I have been asked to provide a complete runnable example. The following program draws two rectangles. The Rectangle on the left has its own RenderContext and is not affected by the grayscale postprocessing affect (it is drawn as Red). The Rectangle on the right does not have its own RenderContext and it is correctly affected by the postprocessing affect.
Here is the code:
from kivy.app import App
from kivy.uix.widget import Widget
from kivy.uix.floatlayout import FloatLayout
from kivy.graphics import *
from kivy.graphics.opengl import *
from kivy.graphics.shader import *
from kivy.core.window import Window
from kivy.graphics.transformation import Matrix
from kivy.logger import Logger
class World(Widget) :
def __init__(self, **kwargs):
Logger.debug('world.init()')
# Parent RenderContext for subsuming all other render contexts
self.prc=RenderContext()
proj_mat = Matrix()
proj_mat.look_at(0.,0.,1., # eye position coords
0.,0.,0., # looking at these coords
0,1.,0) # a vector that points up
if Window.height > Window.width :
self.xRadius = float(Window.width)/Window.height
self.yRadius = 1.0
proj_mat.scale(1.0/self.xRadius,1.0,1.0)
else :
self.xRadius = 1.0
self.yRadius = float(Window.height)/Window.width
proj_mat.scale(1.0,1.0/self.yRadius,1.0)
self.prc['projection_mat'] = proj_mat
## an effect shader used to make objects monochromatic (grayscale)
self.prc.shader.fs = """
#ifdef GL_ES
precision highp float;
#endif
/* Outputs from the vertex shader */
varying vec4 frag_color;
varying vec2 vTexCoords0;
/* uniform texture samplers */
uniform sampler2D texture0;
uniform vec2 resolution;
uniform float time;
void main() {
vec4 rgb = texture2D(texture0, vTexCoords0);
float c = (rgb.x + rgb.y + rgb.z) * 0.3333;
gl_FragColor = vec4(c, c, c, 1.0);
}
"""
if not self.prc.shader.success :
raise Exception('Effect shader compile failed.')
self.canvas = self.prc
## Left Rectangle drawn with its own RenderContext
## this is not affected by the effect shader (if it were, it would be drawn as white)

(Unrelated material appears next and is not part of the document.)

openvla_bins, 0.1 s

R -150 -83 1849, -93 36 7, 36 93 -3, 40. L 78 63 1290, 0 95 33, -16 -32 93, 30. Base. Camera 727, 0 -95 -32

## but it is affected by the parent's projection matrix
self.spriteRC = RenderContext(use_parent_projection=True)
self.spriteRC.add(Color(1,0,0,1))
self.spriteRC.add(Rectangle(pos=(-0.25,0.0),size=(0.1,0.1)))
## Right Rectangle object drawn directly to the canvas
## this **is** affected by the effect shader
self.canvas.add(Color(1,0,0,1))
self.canvas.add(Rectangle(pos=(0.25,0),size=(0.1,0.1)))
self.canvas.add(self.spriteRC)
super(World, self).__init__(**kwargs)
class GameApp(App):
def build(self):
w = World()
fl = FloatLayout()
fl.add_widget(w)
return fl
if __name__ == '__main__':
GameApp().run()
Shader cannot be stacked in the pipeline. Only the latest binded will be used, it's not a Kivy limitation, but that's how OpenGL works. Ie:
self.c1 = RenderContext()
self.c2 = RenderContext()
self.c2.add(Rectangle())
self.c1.add(self.c2)
The rectangle will be processed only by the latest shader, the one in c2.
In order to have a specific shader for the rectangle, and then process the output with the c1 shader as well, use Framebuffer (Fbo are a RenderContext subclass)!
self.c1 = RenderContext()
self.c2 = Fbo(size=...)
self.c2.add(Rectangle())
self.c1.add(self.c2) # this is just for triggering the render from c1 when c2 content changes
self.c1.add(Rectangle(size=self.c2.size, texture=self.c2.texture))
I missed all the Color and others parameters here, but it's just for the demonstration. You can change the shader on the Fbo the same way you do on RenderContext.